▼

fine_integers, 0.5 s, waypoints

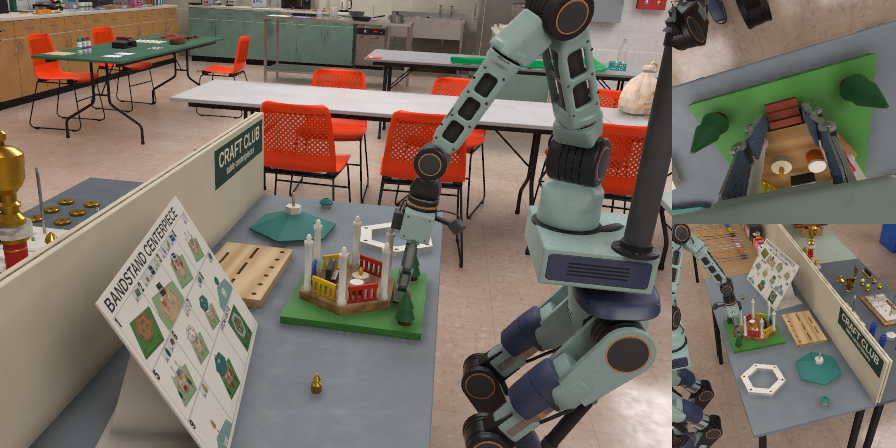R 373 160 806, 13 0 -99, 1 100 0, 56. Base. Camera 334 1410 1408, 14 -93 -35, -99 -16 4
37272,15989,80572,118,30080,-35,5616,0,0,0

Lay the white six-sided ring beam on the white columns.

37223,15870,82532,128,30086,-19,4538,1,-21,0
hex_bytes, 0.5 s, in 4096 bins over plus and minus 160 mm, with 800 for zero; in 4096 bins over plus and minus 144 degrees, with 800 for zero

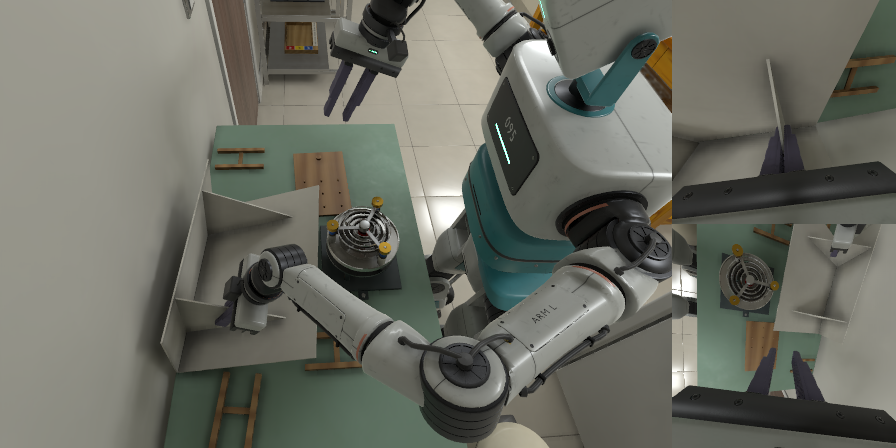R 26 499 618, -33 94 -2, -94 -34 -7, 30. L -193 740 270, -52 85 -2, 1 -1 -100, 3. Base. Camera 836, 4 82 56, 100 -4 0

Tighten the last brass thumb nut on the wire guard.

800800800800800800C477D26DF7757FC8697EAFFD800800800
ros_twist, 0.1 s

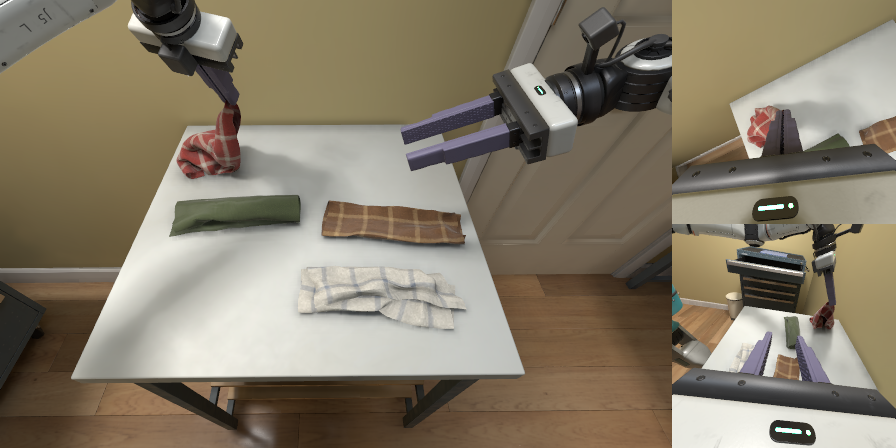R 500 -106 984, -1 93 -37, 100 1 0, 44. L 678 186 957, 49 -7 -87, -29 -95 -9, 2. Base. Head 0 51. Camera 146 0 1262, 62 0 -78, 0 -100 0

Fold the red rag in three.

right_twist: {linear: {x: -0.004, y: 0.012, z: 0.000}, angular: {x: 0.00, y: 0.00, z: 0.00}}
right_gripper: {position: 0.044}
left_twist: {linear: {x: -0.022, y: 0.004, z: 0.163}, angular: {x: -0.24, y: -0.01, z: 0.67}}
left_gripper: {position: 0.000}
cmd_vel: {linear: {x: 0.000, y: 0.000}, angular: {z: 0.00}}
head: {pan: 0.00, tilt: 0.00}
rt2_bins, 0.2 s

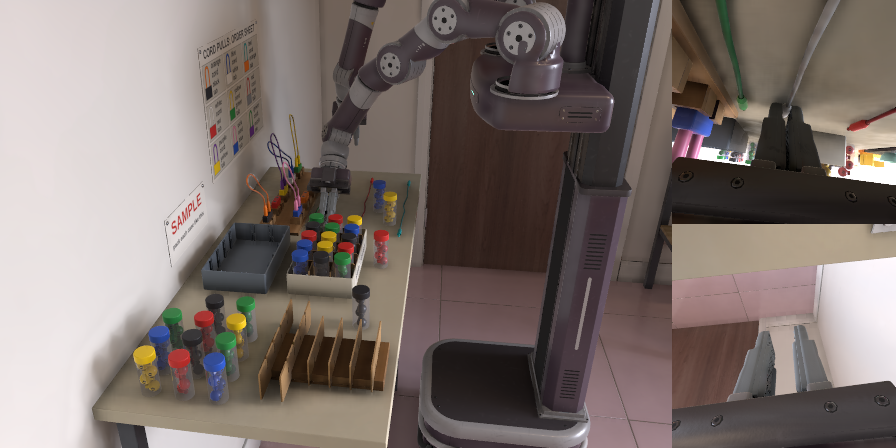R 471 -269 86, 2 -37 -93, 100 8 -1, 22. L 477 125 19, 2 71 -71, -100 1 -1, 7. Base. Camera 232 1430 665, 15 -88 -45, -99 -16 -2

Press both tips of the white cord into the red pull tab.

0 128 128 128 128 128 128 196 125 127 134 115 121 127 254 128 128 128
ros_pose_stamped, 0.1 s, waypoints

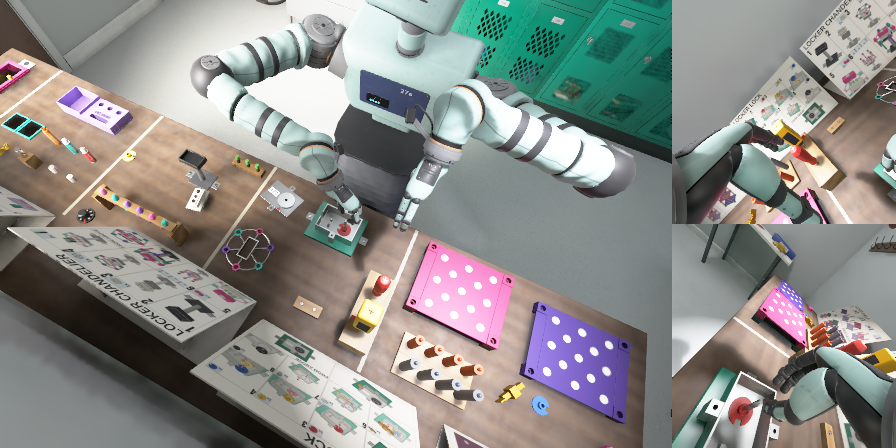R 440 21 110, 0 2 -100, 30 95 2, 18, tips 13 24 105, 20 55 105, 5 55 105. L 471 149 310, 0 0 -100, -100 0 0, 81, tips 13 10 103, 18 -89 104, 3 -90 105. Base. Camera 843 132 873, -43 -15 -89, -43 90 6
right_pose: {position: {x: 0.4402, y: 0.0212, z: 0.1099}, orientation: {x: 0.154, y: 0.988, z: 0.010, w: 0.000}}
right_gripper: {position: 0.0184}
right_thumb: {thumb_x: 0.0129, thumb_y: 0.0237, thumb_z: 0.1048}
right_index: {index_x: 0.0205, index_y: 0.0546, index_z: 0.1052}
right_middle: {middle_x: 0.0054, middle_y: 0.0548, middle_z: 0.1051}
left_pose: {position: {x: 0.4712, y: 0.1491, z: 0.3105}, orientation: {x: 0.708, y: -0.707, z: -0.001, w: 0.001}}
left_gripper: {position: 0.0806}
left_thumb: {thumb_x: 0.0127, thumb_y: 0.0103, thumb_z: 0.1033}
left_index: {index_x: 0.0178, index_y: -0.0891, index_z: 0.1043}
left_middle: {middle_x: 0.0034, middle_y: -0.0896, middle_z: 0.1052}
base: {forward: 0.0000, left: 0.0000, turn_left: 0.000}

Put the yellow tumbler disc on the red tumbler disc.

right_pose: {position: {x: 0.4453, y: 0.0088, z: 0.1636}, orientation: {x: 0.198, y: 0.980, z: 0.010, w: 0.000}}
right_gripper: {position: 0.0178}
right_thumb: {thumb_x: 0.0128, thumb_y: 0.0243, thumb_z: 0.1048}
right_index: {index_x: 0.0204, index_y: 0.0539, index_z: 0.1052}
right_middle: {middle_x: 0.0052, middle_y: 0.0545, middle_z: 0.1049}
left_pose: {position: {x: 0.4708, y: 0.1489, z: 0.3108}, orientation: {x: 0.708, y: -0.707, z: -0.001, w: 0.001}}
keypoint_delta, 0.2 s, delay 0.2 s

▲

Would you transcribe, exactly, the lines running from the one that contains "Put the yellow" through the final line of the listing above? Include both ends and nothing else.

Put the yellow tumbler disc on the red tumbler disc.

right_pose: {position: {x: 0.4453, y: 0.0088, z: 0.1636}, orientation: {x: 0.198, y: 0.980, z: 0.010, w: 0.000}}
right_gripper: {position: 0.0178}
right_thumb: {thumb_x: 0.0128, thumb_y: 0.0243, thumb_z: 0.1048}
right_index: {index_x: 0.0204, index_y: 0.0539, index_z: 0.1052}
right_middle: {middle_x: 0.0052, middle_y: 0.0545, middle_z: 0.1049}
left_pose: {position: {x: 0.4708, y: 0.1489, z: 0.3108}, orientation: {x: 0.708, y: -0.707, z: -0.001, w: 0.001}}
keypoint_delta, 0.2 s, delay 0.2 s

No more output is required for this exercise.